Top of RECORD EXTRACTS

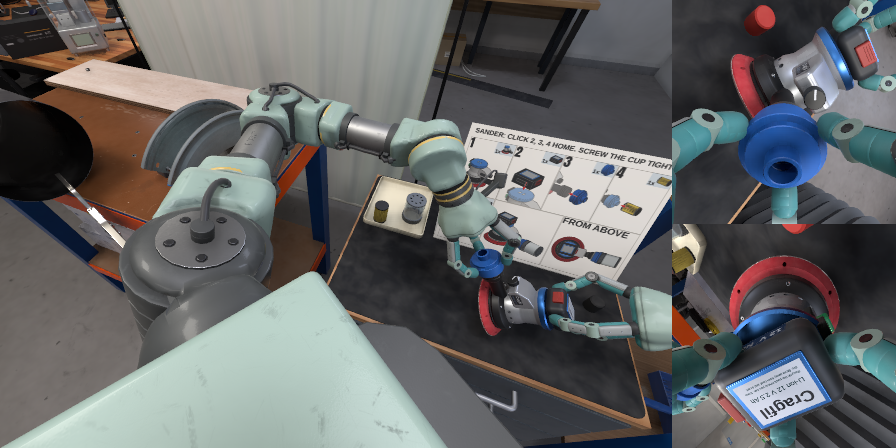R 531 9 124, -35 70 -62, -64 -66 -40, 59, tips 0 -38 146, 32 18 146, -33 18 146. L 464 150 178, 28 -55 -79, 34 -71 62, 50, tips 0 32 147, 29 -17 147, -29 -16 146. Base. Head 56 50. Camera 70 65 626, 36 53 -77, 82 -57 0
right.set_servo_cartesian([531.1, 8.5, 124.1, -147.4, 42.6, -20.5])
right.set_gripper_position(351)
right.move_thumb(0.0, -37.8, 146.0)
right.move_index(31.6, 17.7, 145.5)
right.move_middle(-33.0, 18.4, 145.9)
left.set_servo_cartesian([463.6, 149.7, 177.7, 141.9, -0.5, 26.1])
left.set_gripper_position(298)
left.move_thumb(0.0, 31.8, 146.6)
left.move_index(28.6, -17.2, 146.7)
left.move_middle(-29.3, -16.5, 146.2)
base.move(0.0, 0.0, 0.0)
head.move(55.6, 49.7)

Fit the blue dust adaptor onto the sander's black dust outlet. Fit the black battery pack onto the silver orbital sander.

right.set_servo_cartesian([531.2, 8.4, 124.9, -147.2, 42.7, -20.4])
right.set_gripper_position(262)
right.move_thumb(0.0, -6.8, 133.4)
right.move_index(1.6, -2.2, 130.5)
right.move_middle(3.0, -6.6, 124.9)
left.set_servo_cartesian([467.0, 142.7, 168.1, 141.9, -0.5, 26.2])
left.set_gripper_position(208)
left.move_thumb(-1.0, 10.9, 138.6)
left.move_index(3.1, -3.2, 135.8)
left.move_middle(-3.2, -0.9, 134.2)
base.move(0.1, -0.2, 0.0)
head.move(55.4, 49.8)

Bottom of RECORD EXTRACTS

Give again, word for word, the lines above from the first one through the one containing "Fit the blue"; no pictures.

R 531 9 124, -35 70 -62, -64 -66 -40, 59, tips 0 -38 146, 32 18 146, -33 18 146. L 464 150 178, 28 -55 -79, 34 -71 62, 50, tips 0 32 147, 29 -17 147, -29 -16 146. Base. Head 56 50. Camera 70 65 626, 36 53 -77, 82 -57 0
right.set_servo_cartesian([531.1, 8.5, 124.1, -147.4, 42.6, -20.5])
right.set_gripper_position(351)
right.move_thumb(0.0, -37.8, 146.0)
right.move_index(31.6, 17.7, 145.5)
right.move_middle(-33.0, 18.4, 145.9)
left.set_servo_cartesian([463.6, 149.7, 177.7, 141.9, -0.5, 26.1])
left.set_gripper_position(298)
left.move_thumb(0.0, 31.8, 146.6)
left.move_index(28.6, -17.2, 146.7)
left.move_middle(-29.3, -16.5, 146.2)
base.move(0.0, 0.0, 0.0)
head.move(55.6, 49.7)

Fit the blue dust adaptor onto the sander's black dust outlet. Fit the black battery pack onto the silver orbital sander.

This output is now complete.